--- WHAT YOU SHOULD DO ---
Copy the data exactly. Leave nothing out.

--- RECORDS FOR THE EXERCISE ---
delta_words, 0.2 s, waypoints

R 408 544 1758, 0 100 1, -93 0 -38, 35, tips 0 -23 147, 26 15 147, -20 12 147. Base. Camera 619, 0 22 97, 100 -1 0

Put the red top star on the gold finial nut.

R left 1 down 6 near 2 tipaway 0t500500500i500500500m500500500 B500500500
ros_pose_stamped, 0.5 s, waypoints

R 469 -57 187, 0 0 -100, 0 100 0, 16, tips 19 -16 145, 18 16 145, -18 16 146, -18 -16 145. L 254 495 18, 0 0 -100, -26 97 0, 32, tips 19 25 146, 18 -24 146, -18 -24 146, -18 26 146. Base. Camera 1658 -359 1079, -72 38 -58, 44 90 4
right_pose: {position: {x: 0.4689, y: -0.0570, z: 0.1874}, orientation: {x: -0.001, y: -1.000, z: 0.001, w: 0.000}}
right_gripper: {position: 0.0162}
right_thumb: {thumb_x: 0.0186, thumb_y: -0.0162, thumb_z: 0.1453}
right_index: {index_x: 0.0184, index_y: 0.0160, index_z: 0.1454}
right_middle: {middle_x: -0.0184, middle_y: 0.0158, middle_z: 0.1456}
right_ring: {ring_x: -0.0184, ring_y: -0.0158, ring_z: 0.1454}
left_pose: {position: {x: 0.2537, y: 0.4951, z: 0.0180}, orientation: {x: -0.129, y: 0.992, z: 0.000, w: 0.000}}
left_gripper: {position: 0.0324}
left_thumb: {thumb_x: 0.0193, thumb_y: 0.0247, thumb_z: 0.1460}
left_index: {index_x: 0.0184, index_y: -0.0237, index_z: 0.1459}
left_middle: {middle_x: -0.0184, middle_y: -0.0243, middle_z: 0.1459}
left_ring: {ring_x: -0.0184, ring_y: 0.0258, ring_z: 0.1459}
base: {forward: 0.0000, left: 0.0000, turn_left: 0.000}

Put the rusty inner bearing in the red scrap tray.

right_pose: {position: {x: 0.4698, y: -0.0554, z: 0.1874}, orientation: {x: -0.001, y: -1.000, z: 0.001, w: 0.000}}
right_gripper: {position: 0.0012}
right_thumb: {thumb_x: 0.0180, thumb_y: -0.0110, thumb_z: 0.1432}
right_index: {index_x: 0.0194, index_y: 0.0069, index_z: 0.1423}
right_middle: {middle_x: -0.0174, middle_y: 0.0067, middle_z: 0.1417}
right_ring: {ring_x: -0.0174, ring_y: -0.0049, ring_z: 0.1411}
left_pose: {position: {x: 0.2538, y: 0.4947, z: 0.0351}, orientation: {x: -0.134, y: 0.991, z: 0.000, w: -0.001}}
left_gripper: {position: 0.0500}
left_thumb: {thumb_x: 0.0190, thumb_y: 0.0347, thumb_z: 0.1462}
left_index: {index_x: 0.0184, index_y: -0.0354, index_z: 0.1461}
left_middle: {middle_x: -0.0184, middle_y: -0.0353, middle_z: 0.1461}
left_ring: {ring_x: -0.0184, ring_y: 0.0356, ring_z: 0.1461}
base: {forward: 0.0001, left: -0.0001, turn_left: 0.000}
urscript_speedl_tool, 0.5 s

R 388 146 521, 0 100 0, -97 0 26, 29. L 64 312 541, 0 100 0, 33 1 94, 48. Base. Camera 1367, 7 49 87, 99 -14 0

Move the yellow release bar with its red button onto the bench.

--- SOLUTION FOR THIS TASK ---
delta_words, 0.2 s, waypoints

R 408 544 1758, 0 100 1, -93 0 -38, 35, tips 0 -23 147, 26 15 147, -20 12 147. Base. Camera 619, 0 22 97, 100 -1 0

Put the red top star on the gold finial nut.

R left 1 down 6 near 2 tipaway 0t500500500i500500500m500500500 B500500500
ros_pose_stamped, 0.5 s, waypoints

R 469 -57 187, 0 0 -100, 0 100 0, 16, tips 19 -16 145, 18 16 145, -18 16 146, -18 -16 145. L 254 495 18, 0 0 -100, -26 97 0, 32, tips 19 25 146, 18 -24 146, -18 -24 146, -18 26 146. Base. Camera 1658 -359 1079, -72 38 -58, 44 90 4
right_pose: {position: {x: 0.4689, y: -0.0570, z: 0.1874}, orientation: {x: -0.001, y: -1.000, z: 0.001, w: 0.000}}
right_gripper: {position: 0.0162}
right_thumb: {thumb_x: 0.0186, thumb_y: -0.0162, thumb_z: 0.1453}
right_index: {index_x: 0.0184, index_y: 0.0160, index_z: 0.1454}
right_middle: {middle_x: -0.0184, middle_y: 0.0158, middle_z: 0.1456}
right_ring: {ring_x: -0.0184, ring_y: -0.0158, ring_z: 0.1454}
left_pose: {position: {x: 0.2537, y: 0.4951, z: 0.0180}, orientation: {x: -0.129, y: 0.992, z: 0.000, w: 0.000}}
left_gripper: {position: 0.0324}
left_thumb: {thumb_x: 0.0193, thumb_y: 0.0247, thumb_z: 0.1460}
left_index: {index_x: 0.0184, index_y: -0.0237, index_z: 0.1459}
left_middle: {middle_x: -0.0184, middle_y: -0.0243, middle_z: 0.1459}
left_ring: {ring_x: -0.0184, ring_y: 0.0258, ring_z: 0.1459}
base: {forward: 0.0000, left: 0.0000, turn_left: 0.000}

Put the rusty inner bearing in the red scrap tray.

right_pose: {position: {x: 0.4698, y: -0.0554, z: 0.1874}, orientation: {x: -0.001, y: -1.000, z: 0.001, w: 0.000}}
right_gripper: {position: 0.0012}
right_thumb: {thumb_x: 0.0180, thumb_y: -0.0110, thumb_z: 0.1432}
right_index: {index_x: 0.0194, index_y: 0.0069, index_z: 0.1423}
right_middle: {middle_x: -0.0174, middle_y: 0.0067, middle_z: 0.1417}
right_ring: {ring_x: -0.0174, ring_y: -0.0049, ring_z: 0.1411}
left_pose: {position: {x: 0.2538, y: 0.4947, z: 0.0351}, orientation: {x: -0.134, y: 0.991, z: 0.000, w: -0.001}}
left_gripper: {position: 0.0500}
left_thumb: {thumb_x: 0.0190, thumb_y: 0.0347, thumb_z: 0.1462}
left_index: {index_x: 0.0184, index_y: -0.0354, index_z: 0.1461}
left_middle: {middle_x: -0.0184, middle_y: -0.0353, middle_z: 0.1461}
left_ring: {ring_x: -0.0184, ring_y: 0.0356, ring_z: 0.1461}
base: {forward: 0.0001, left: -0.0001, turn_left: 0.000}
urscript_speedl_tool, 0.5 s

R 388 146 521, 0 100 0, -97 0 26, 29. L 64 312 541, 0 100 0, 33 1 94, 48. Base. Camera 1367, 7 49 87, 99 -14 0

Move the yellow release bar with its red button onto the bench.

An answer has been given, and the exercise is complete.